Hi Graeme,
On Fri, 15 Oct 2004, Graeme Stewart wrote:
My apologies, I wasn't exactly sure what information would be helpful to resolve this issue.
I have a straight-forward approach to the amount of information needed when trying to solve a problem; just give me all you got and I'll sift through it to see what is useful and what not ;).
If I sounded a bit harsh it was because I woke up at 4 am while I could sleep until at least 7 am ;).
- stunnel has logging? - Told you I hadn't used it much.
That logging probably holds the solution to your problem. Because it probably holds the problem ;). I don't know what OS you're using; if it's debian linux you'll find the logging in /var/log/daemon.log, otherwise most likely in /var/log/messages. Can you check that logging to see what it says regarding stunnel?
If the logging is not present, uncomment these settings and check the stunnel.log.
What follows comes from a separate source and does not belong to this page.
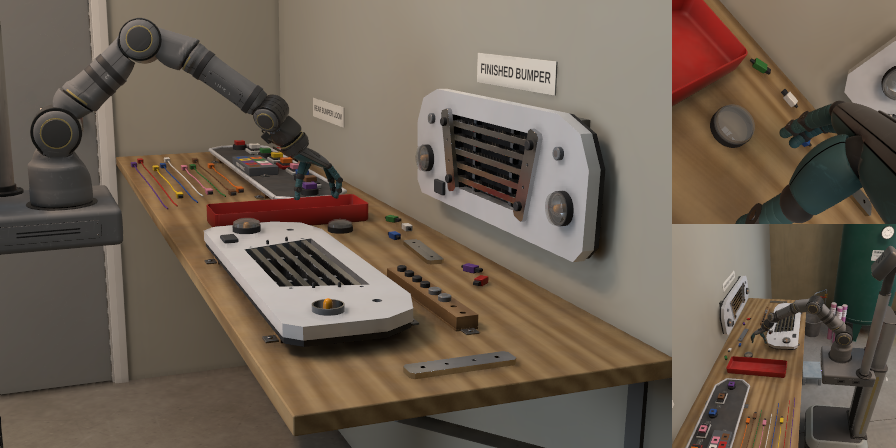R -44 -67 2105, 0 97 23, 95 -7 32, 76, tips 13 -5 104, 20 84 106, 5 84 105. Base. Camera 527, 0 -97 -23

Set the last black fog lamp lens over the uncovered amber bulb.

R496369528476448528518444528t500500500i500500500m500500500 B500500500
#debug = 7 #output = stunnel.log
It could be the tcpwrapper is complaining. Wouldn't surprise me.
[https] accept=localhost:8080 connect=targetsite.com:443 TIMEOUTclose=0 transparent=yes
- shouldn't the link be transparent to the application utilizing it?
Nah, because it can't be. You can make it transparent to the receiving application, if I understand the feature correctly. I've never used it; all my servers are FreeBSD hence it wouldn't work on that side.
Consider this setup to secure an otherwise unsecured imap connection between a client that can't do ssl and a server that can't do ssl:
pine -imap-> localhost-stunnel --imap-over-ssl-> remotehost-stunnel --plain imap->imap-server
the imap-server now considers the connection to originate from the remotehost-stunnel. The transparent-yes feature should make it possible to let the imap-server think it is in fact talking to my localhost-stunnel.
So it has to do with the 'serverside-stunnel', not with the client-side stunnel.